21 Jun 2013  •  Blog, NHS  •  3min read

Mild Expectations – Thoughts On The New NHS Contracts

Nigel Jones, Sales Director at Practice Plan, takes some time to share what he would like to see from the new NHS contract.

The challenge of coming up with a new contract for NHS dentistry is multi-faceted and there are many agendas to consider. Different stakeholders have different objectives and, what is one group’s failure is another group’s success. Balancing patient care, professional sensitivities, politics and financial/budgetary considerations is reminiscent of the familiar comparison with a Rubik’s Cube – in the process of resolving one set of issues, you can, inadvertently, create a second or third set.

The forthcoming version will no doubt seek to address the well documented shortcomings of the present version, and will no doubt create a whole new set of issues in the process. Of course there is an appeal to a contract based largely on capitation in which there is the perception of freedom to deliver what is the most appropriate care for the patient, not the contract. However, a key consideration will be how adequately the contract is funded as underfunded capitation creates very real pressures. Along with that, productivity concerns will mean a whole raft of potentially time-consuming controls will need to be in place to provide comfort that, to coin a phrase, the taxpayer is getting value for money.
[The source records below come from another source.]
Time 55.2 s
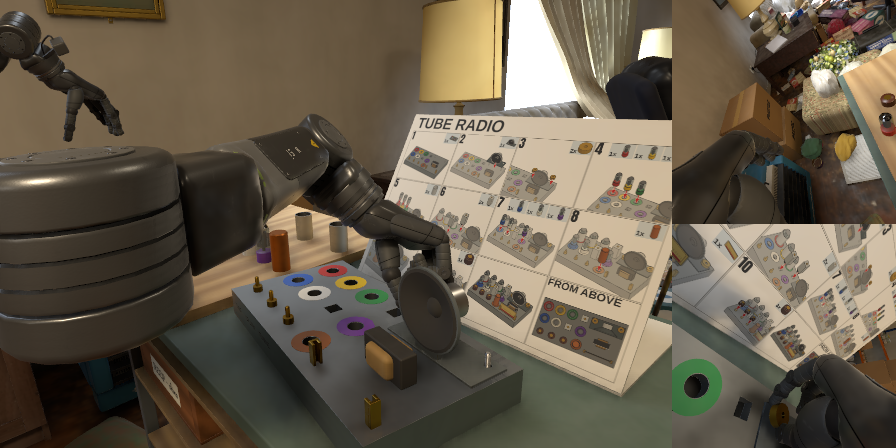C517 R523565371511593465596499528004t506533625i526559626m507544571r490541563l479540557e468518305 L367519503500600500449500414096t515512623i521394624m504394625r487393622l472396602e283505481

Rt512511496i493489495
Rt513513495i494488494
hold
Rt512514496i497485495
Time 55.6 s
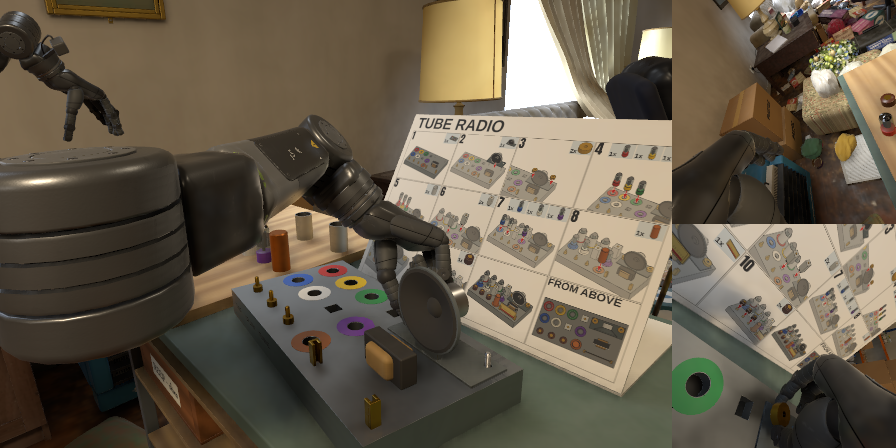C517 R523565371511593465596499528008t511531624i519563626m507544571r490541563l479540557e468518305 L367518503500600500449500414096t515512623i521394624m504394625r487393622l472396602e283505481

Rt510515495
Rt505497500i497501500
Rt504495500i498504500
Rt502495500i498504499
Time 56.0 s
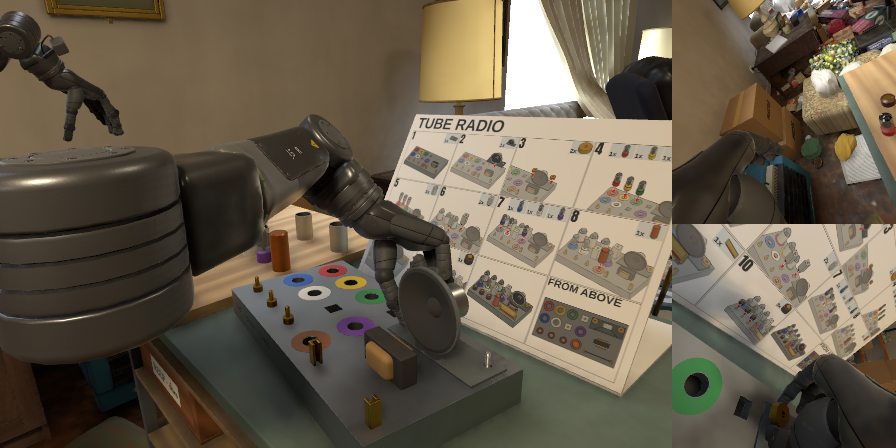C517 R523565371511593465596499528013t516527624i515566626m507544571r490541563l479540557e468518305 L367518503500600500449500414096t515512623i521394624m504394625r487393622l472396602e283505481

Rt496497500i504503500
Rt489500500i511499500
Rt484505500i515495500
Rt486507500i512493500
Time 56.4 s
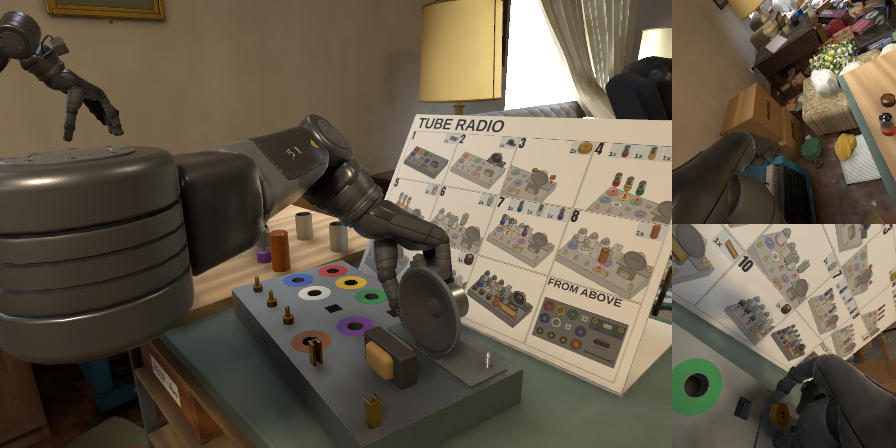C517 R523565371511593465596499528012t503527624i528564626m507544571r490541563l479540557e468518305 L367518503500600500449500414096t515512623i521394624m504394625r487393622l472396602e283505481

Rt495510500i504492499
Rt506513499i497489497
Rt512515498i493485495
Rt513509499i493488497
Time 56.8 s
Ultimately though, this is akin, not to rearranging the deckchairs on the HMS National Health Service but, as the icebergs of an ageing population, increased obesity, long-term conditions, etc. loom, to prioritising the decision about what colour to paint them.

If that sounds like some trite throwaway observation just to look clever in an article, it’s not meant to be. I’m exceedingly concerned at what the next few decades will mean in terms of the demand for healthcare and our ability, as a country, to afford it.

Given how long these icebergs have been on the horizon, it will be to the eternal shame of successive Governments that they lacked the courage to take the evasive action needed. It’s not that I underestimate the scale of the challenge. Having worked for a time within wider primary and secondary care, I’ve come to understand just how incredibly complex our National Health Service has become. However, something needs to happen fast and that complexity can be an excuse for procrastination; so in an ideal world, I would like to see them simplify the problem marginally by taking this opportunity to move dentistry to a core service, focused on the most vulnerable.

Of course, that’s never going to happen. It’s not just dental payment systems that have perverse incentives with our political system encouraging the short-term pursuit of re-election ahead of what’s right for the country in the long-term.

Therefore, the most that I can hope for is a contract that meets the political needs of the Government to avoid being painted as destroying the NHS, that meets the financial needs of the Government to be affordable in the context of our economic woes and gives the impetus to the dental profession to help the Government simplify its wider challenge by moving their practices towards a core service.